First, the technology tracks visitor activity. Then, using a predictive algorithm, it is able to detect abandoning visitors.
Finally, an attention-grabbing, last-chance offer is presented to the abandoning prospect, via an overlay, to bring them back.
This technology is so new that market leader, Bounce Exchange, was founded as recently as 2010. In fact, it’s pretty hard to find a lot of data on who’s using it.
Even Neil Patel has pointed out its underuse, saying, “One type of call to action that isn’t used a lot is an exit call to action.”
However, he’s one person who hasn’t neglected to reap its benefits.
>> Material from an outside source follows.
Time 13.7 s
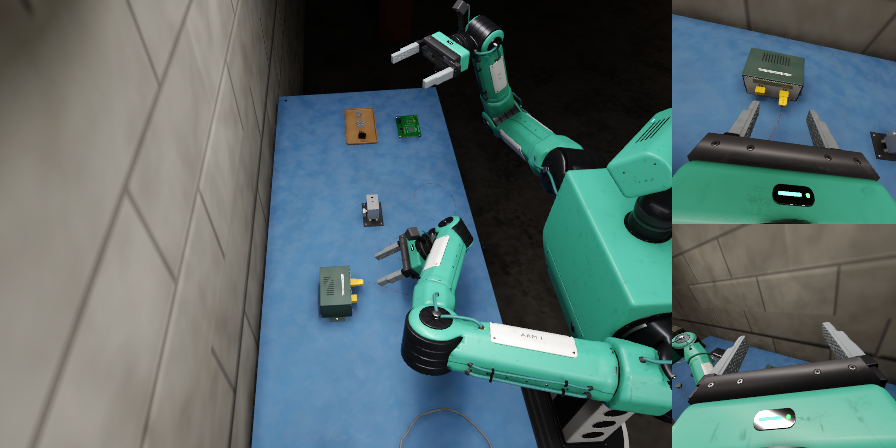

Neil uses exit-intent technology to keep his own visitors from abandoning his site.
But then, he’s known to put new and innovative technologies to the test. That’s why he’s a leader in the online marketing space.
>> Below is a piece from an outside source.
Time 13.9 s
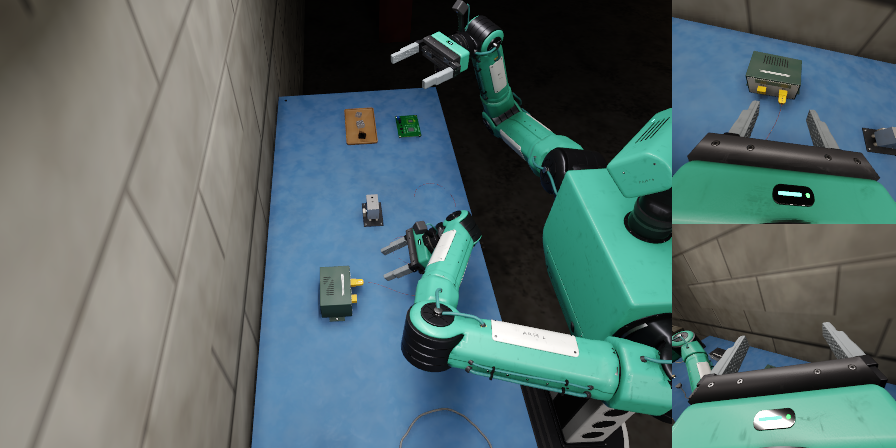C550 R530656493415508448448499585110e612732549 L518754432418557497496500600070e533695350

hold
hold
For example, here’s an exit-intent call to action he recently used to pull visitors back, just as it was detected they were abandoning his site.
In implementing it, Patel was able to generate a 46% increase in contact requests at neilpatel.com.
Now, these are not your average overlays (although, eConsultancy does report that even an average overlay will increase opt-ins by up to 400%).
These are better. Why? Because, as mentioned, these overlays are triggered just as mouse movements detect that a visitor is about to abandon. With them, you get one last chance to make an appeal and get your visitors back onboard. Without them, your visitors are gone.
Rooster has created and placed a robust (yet affordable) exit-intent solution on the market that helps business websites re-engage with abandoning visitors.
Case Study: XeroShoes Turns Skeptical Visitors into Sales
XeroShoes was founded in 2009 by Steven Sashen and Lena Phoenix. Steven had experienced a series of injuries after revisiting his longtime passion for running. Subsequently, a friend suggested that he become familiar with the benefits of barefoot running.
And the XeroShoes line of barefootware was born.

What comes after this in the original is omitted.